Dozens killed in Darfur clashes

Both rebels and Sudanese troops claim to have inflicted heavy casualties following clashes in northeastern Darfur.

Map showing Sudan | Darfur

Rebels in Sudan’s Darfur region have launched an attack on government troops, with both sides claiming to have inflicted heavy casualties.

The Justice and Equality Movement (JEM), part of a rebel alliance that wants to topple the government in Khartoum, said it attacked an army camp in Wad Ganja, east of the state capital el-Fasher on Saturday, killing several soldiers, destroying 15 army vehicles and taking several prisoners.

Army spokesman al-Sawarmi Khalid confirmed the attack but said the rebels had been defeated.

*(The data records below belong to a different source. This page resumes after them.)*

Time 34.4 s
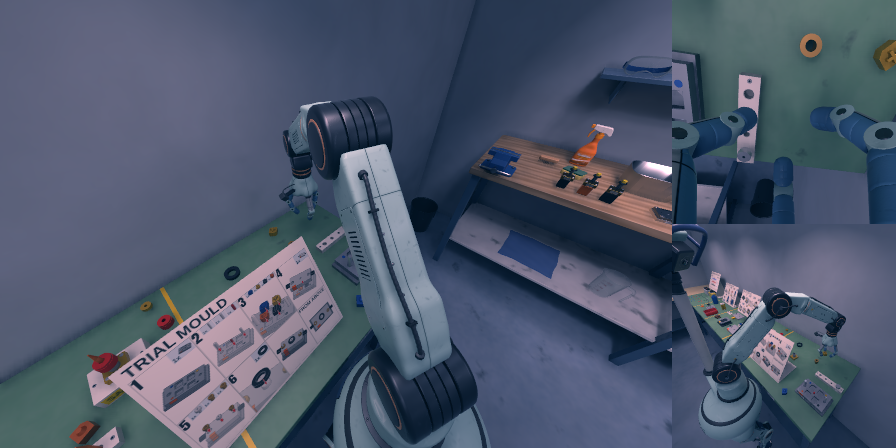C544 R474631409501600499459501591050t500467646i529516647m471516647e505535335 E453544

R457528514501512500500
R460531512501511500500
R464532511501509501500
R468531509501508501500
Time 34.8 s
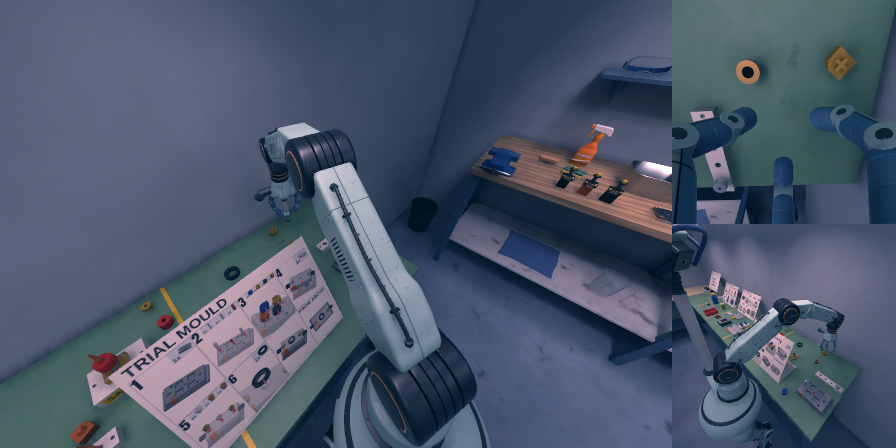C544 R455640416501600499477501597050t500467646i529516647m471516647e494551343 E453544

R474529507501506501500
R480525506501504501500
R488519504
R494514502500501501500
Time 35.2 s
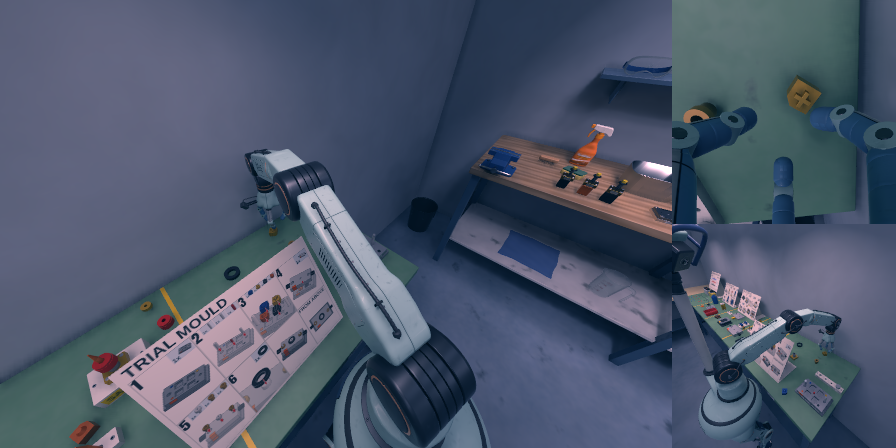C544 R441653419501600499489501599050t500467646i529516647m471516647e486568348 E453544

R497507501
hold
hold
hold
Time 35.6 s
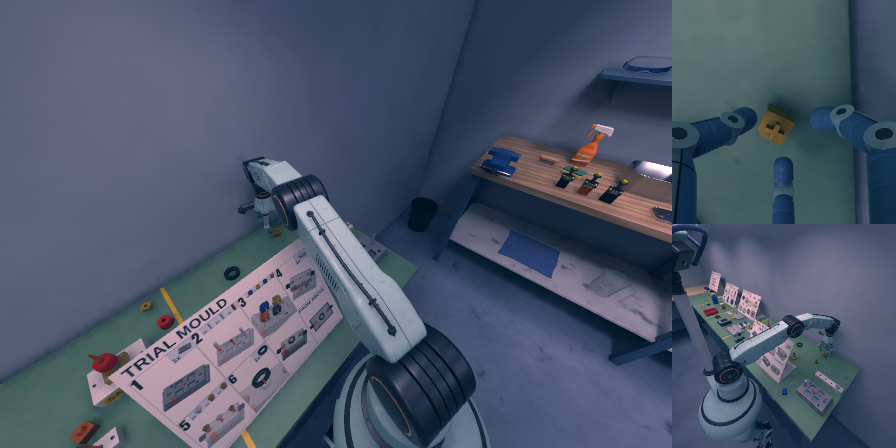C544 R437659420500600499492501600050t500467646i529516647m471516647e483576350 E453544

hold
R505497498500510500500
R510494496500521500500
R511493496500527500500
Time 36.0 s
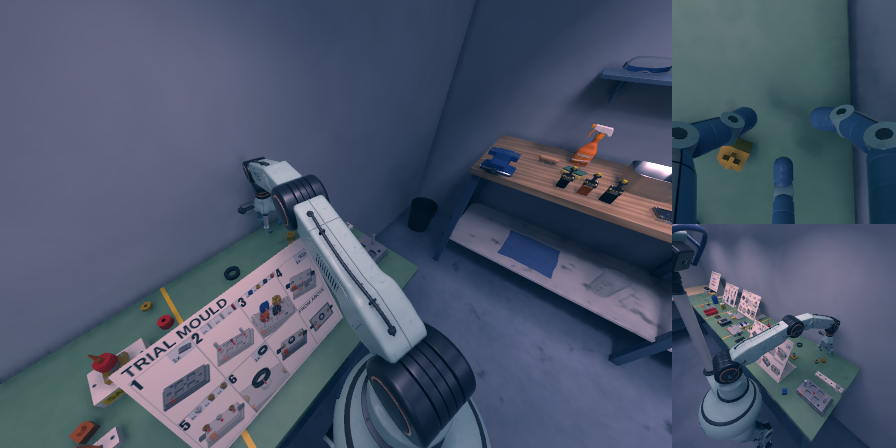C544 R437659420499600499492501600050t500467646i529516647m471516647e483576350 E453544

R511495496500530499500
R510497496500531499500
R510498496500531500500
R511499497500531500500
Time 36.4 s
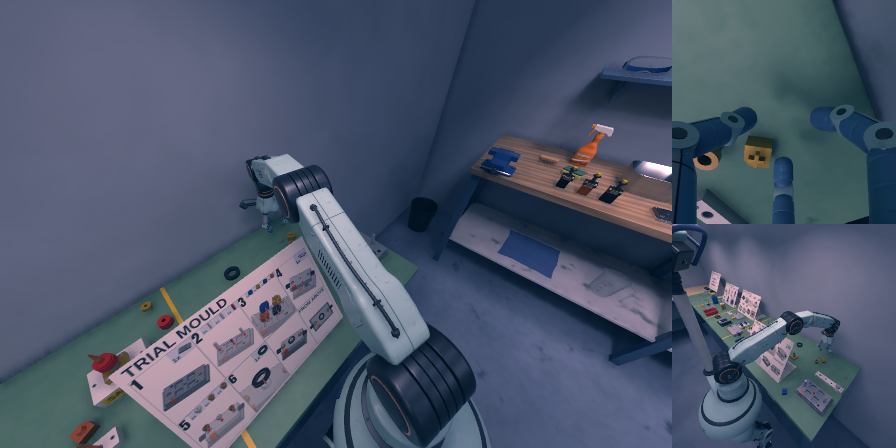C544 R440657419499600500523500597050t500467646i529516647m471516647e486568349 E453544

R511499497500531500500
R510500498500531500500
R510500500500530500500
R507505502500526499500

“They suffered heavy losses. Twenty-five fighters of the Justice and Equality Movement were killed, 10 of their trucks were destroyed,” he said, adding that JEM had earlier attacked a market in the area and stolen goods.

Such casualty claims are impossible to verify from a region where access is restricted.

Violence in Darfur, where the United Nations and the African Union maintain a huge joint peacekeeping operation, has subsided since its peak in 2003 and 2004, but rebel and tribal fighting has continued.

In April, the head of the African Union-United Nations peacekeeping mission in Darfur (UNAMID) expressed concern that the region’s rebels were exploiting tensions between Sudan and South Sudan along their disputed frontier.

JEM and other Darfuri rebel factions belong to a “Revolutionary Front” which aims to topple the government in Khartoum, which they regard as unrepresentative of the country’s political, ethnic and religious diversity.

Khartoum alleges that South Sudan backs JEM and other rebels, a charge the Southern government denies and in turn accuses Sudan of supporting insurgents south of the border.

The Sudanese government puts the death toll at 10,000. Almost two million people are still displaced.